The Damnation Game
- First edition cover
- Author: Clive Barker
- Genre: Horror
- Publisher: Weidenfeld & Nicolson
- Publication date: 1985

= The Damnation Game (novel) =

Novel by Clive Barker

The Damnation Game is a 1985 horror novel by English writer Clive Barker. It is Barker's first novel.

==Synopsis==
Marty Strauss is a gambling addict recently released from prison. He is hired as the personal bodyguard of Joseph Whitehead, one of the wealthiest men in the world. The job is more complicated and dangerous than he thought. He gets caught up in a series of supernatural events involving Whitehead, and the mysterious Mamoulian, through whom Whitehead made a deal with the Devil during World War II. Mamoulian uses his supernatural powers (like raising the dead) to urge Whitehead to fulfill this pact. Whitehead decides to escape after several encounters with Mamoulian and after his wife, his former bodyguard, and his daughter, Carys are taken away from him. Marty Strauss comes to believe that Whitehead deserves his punishment, and decides to save Carys, who is a heroin addict, from being another victim of her father's game.

==Reception==

=== Reviews ===
Reviews for The Damnation Game were mixed: Algis Budrys praised it as "a masterly novel." Neil Gaiman reviewed it for Imagine magazine, calling it: "Quite simply the most literate and disturbing horror novel I have ever read." However, Kirkus Reviews was less fulsome, saying: "...lacking the formal control dictated by the story form, here Barker appears as a naughty boy hidden in a giant candy store, stuffing himself on nasty, offensive sweets.
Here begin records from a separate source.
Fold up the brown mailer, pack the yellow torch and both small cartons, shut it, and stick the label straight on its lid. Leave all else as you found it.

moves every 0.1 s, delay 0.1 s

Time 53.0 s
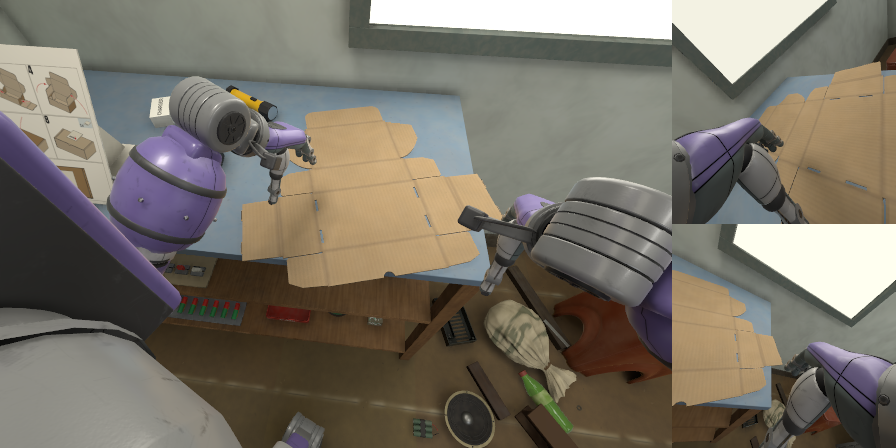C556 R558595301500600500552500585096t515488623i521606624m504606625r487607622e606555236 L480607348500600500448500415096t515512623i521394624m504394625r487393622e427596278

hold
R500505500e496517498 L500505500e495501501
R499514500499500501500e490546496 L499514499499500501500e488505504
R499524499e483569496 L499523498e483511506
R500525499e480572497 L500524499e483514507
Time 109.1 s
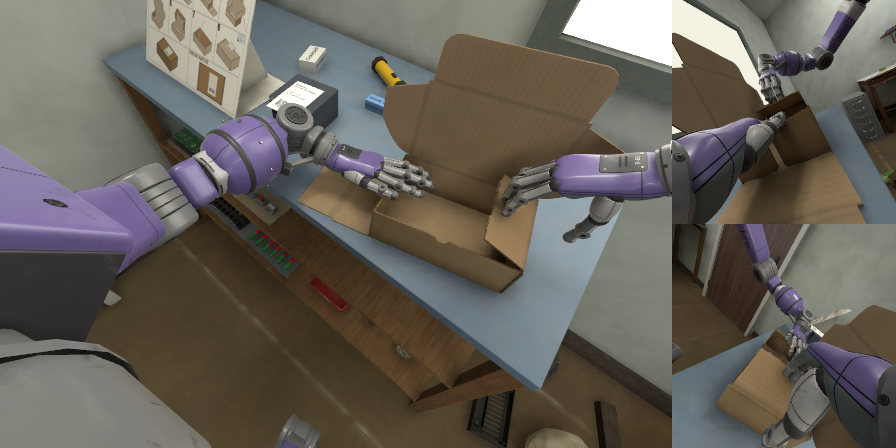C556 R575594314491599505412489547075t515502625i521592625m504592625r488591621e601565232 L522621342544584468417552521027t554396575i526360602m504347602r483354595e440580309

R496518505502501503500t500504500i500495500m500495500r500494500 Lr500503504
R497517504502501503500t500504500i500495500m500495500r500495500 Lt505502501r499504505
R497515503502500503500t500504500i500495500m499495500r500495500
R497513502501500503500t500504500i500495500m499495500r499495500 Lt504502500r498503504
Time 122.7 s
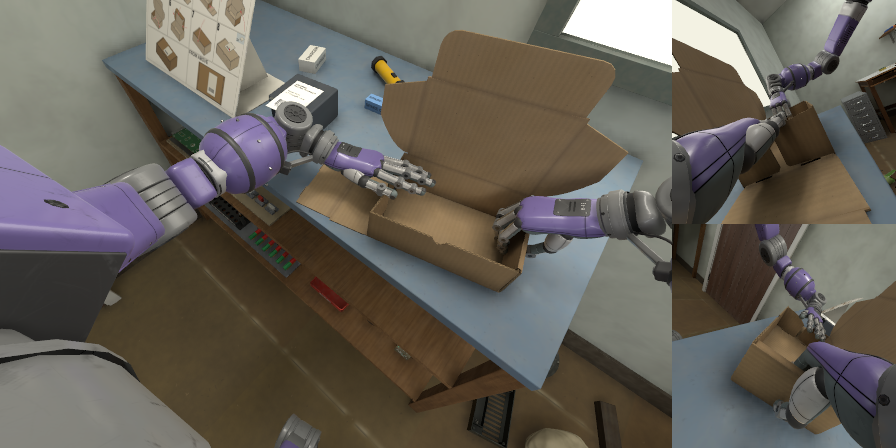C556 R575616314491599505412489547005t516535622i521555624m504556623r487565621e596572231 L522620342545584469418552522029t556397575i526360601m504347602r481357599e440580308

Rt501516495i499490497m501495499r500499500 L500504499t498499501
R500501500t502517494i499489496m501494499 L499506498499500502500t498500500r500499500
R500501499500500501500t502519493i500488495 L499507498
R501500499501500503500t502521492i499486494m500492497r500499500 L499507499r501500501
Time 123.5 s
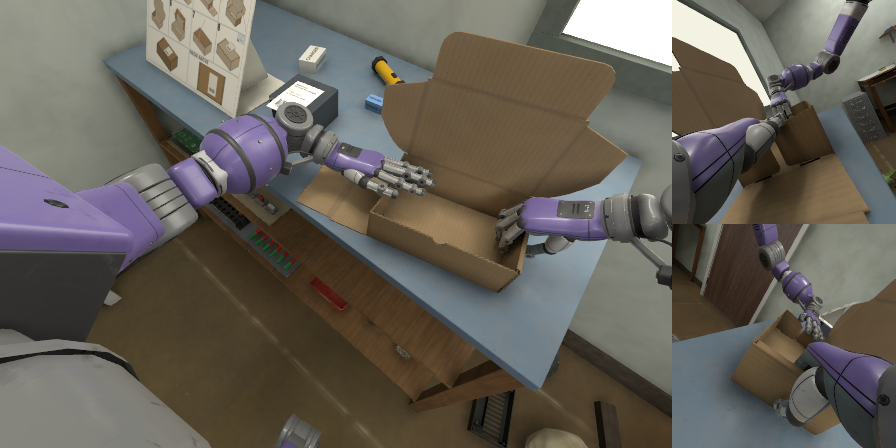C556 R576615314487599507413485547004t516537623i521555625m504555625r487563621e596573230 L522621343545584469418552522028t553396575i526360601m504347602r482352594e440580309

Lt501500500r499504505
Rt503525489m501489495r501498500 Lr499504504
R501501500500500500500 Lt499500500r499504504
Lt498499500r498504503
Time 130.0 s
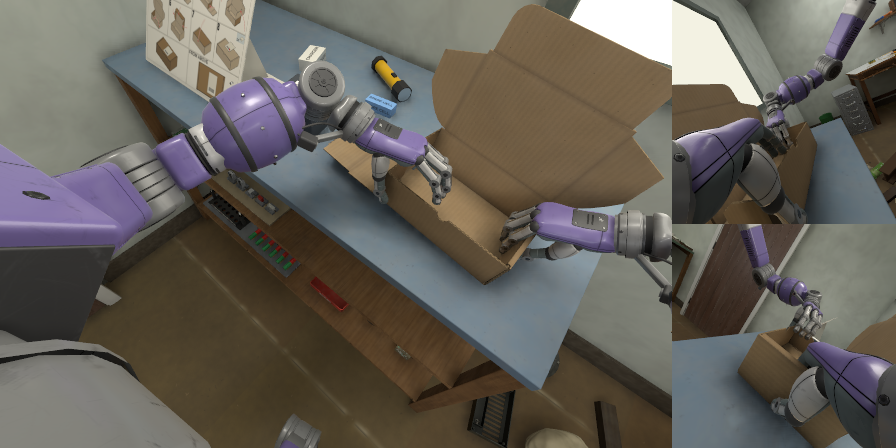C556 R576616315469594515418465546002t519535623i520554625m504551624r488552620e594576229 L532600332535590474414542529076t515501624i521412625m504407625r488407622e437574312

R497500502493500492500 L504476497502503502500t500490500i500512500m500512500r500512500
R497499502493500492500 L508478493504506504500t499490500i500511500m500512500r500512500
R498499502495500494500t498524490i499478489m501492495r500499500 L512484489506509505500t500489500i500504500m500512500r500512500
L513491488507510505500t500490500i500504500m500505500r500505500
This study in excess may win Barker new readers, but not a better reputation."

=== Awards and nominations ===
The book was nominated for the 1986 World Fantasy Awards (novel), the 1986 Locus Awards (fantasy novel), as well as for the 1988 Bram Stoker Awards (first novel).

==Film adaptation==
On 13 May 2001, Barker planned to produce a film adaption of the novel with John Heffernan writing the screenplay for Warner Bros. and Phoenix Pictures.